Feature selection helps by identifying the most relevant features and removing redundant ones, which improves model interpretability and performance.
- Reduce overfitting
- Focus on relevant features
Example: Feature Engineering Pipeline
This pipeline performs a sequence of operations: data aggregation, feature construction, scaling, and feature selection. It uses the Chi-squared test to pick the top 10 features. After fitting, the pipeline can transform new data in the same way.
from sklearn.preprocessing import StandardScaler
from sklearn.feature_selection import SelectKBest, chi2
class FeatureEngineeringPipeline:
def __init__(self):
self.aggregator = DataAggregator()
self.constructor = FeatureConstructor()
self.scaler = StandardScaler()
self.selector = SelectKBest(chi2, k=10)
def fit(self, X, y):
X = self.aggregator.transform(X)
X = self.constructor.transform(X)
X = self.scaler.fit_transform(X)
self.selector.fit(X, y)
def transform(self, X):
X = self.aggregator.transform(X)
X = self.constructor.transform(X)
X = self.scaler.transform(X)
return self.selector.transform(X)
In this code:
fit()
: Aggregates, constructs, scales, and selects features for the model.transform()
: Applies the same transformations to new data for predictions.
Make sure that DataAggregator
and FeatureConstructor
are defined and their transform
methods work correctly before running this pipeline.

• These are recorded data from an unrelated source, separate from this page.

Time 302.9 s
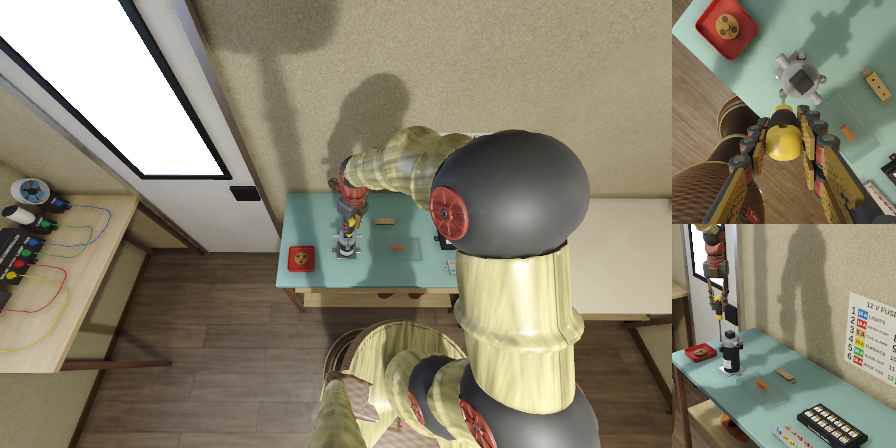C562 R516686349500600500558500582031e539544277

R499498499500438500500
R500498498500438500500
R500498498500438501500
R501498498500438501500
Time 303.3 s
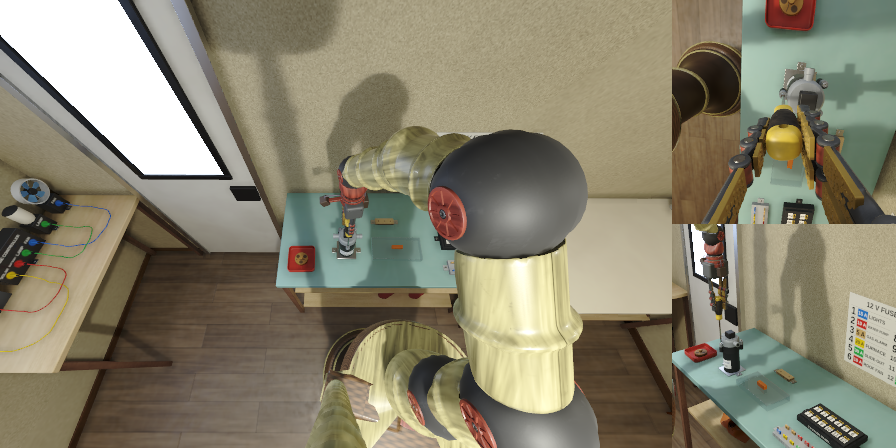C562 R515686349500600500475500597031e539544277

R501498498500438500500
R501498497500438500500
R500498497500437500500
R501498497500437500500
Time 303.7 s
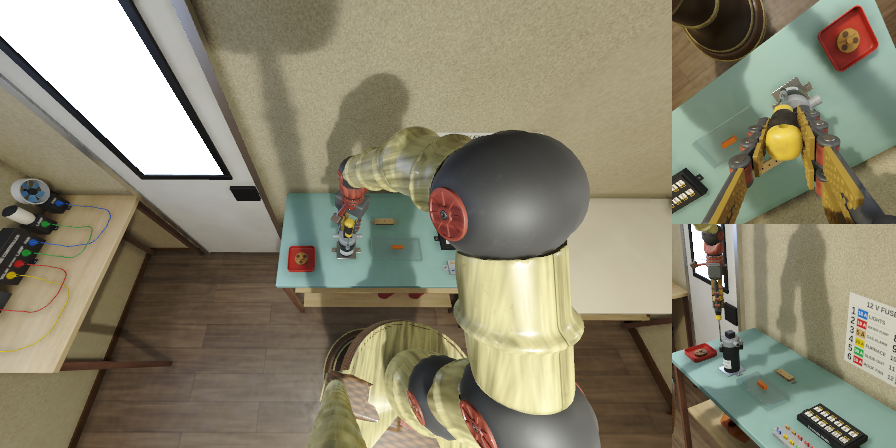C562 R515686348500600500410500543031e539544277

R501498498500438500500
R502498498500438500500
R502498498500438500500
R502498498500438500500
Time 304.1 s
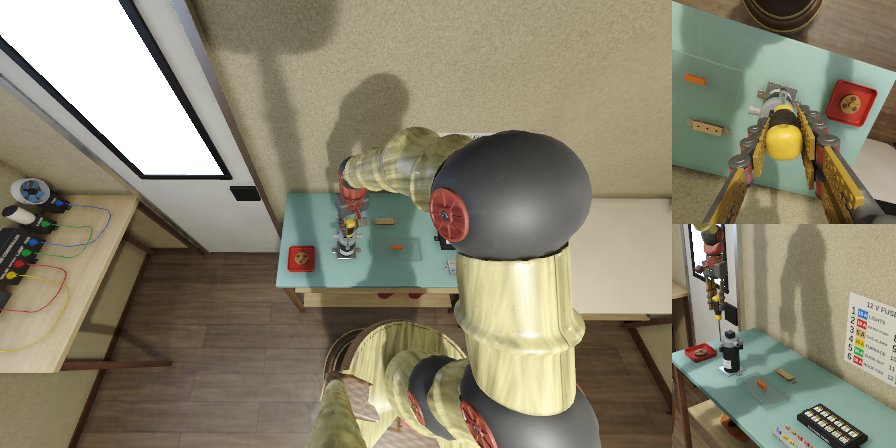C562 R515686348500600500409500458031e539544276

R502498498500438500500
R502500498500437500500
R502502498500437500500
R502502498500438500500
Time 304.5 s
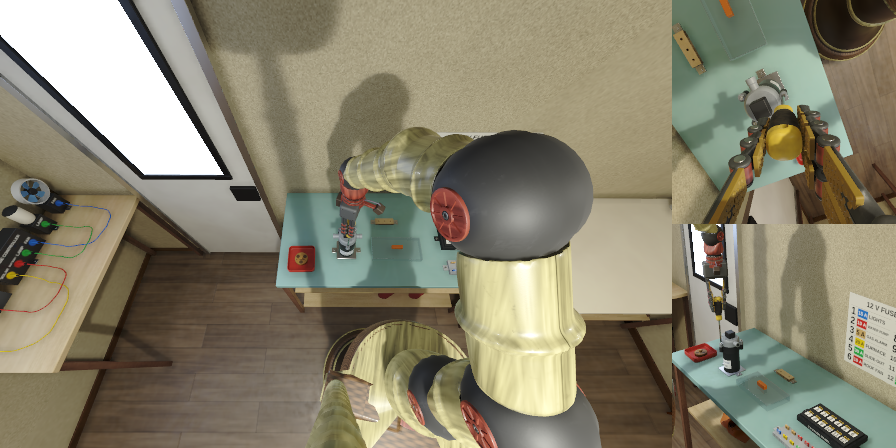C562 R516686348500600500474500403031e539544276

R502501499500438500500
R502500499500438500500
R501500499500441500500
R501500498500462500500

Feature Selection with sklearn
sklearn.feature_selection
helps in selecting the most important features while removing redundant ones. This ensures that the model only uses the most valuable data.
- Use feature selection to identify key predictors.
- Split data to prevent data leakage during feature selection.
In the example below, we first split the data into training and testing sets to prevent data leakage before applying feature selection.
from sklearn.ensemble import RandomForestClassifier
from sklearn.feature_selection import SelectFromModel
from sklearn.model_selection import train_test_split
# Split data into training and testing sets
X_train, X_test, y_train, y_test = train_test_split(
df_X, df_y, test_size=0.2, random_state=42
)
Feature Selection with RandomForest
SelectFromModel
helps identify important features using a model like RandomForestClassifier
. It removes less relevant features to improve efficiency.
- Random Forest ranks feature importance.
SelectFromModel
keeps only the most valuable features.- Reduces model complexity by eliminating irrelevant data.
The parameters optimize performance: n_jobs=-1
uses all CPU cores, while class_weight="balanced"
adjusts for imbalanced data, and max_depth=5
limits tree depth.
from sklearn.ensemble import RandomForestClassifier
from sklearn.feature_selection import SelectFromModel
# Train Random Forest
model = RandomForestClassifier(n_jobs=-1, class_weight="balanced", max_depth=5)
model.fit(X_train, y_train)
# Select important features
selector = SelectFromModel(model, prefit=True)
X_selected = selector.transform(X_train)
Choosing Best Approach
Here are four options ranked in order of effectiveness for improving feature engineering:
-
Consult a domain expert
- Get insights from someone with expertise in the field.
- Helps identify features that are most relevant to the problem.
-
Use a combination of feature selection tools
- Apply techniques like univariate selection, PCA, and Recursive Feature Elimination (RFE).
- Ensures only the most valuable features are kept.
-
Use as many features as possible
- Adds all available features, assuming more data improves performance.
- Can lead to overfitting and unnecessary complexity.
-
Manually create features based on intuition
- Develop new features based on gut feeling.
- Lacks a systematic approach and may not improve the model.
Using expert knowledge and selection techniques leads to better results than blindly adding more features.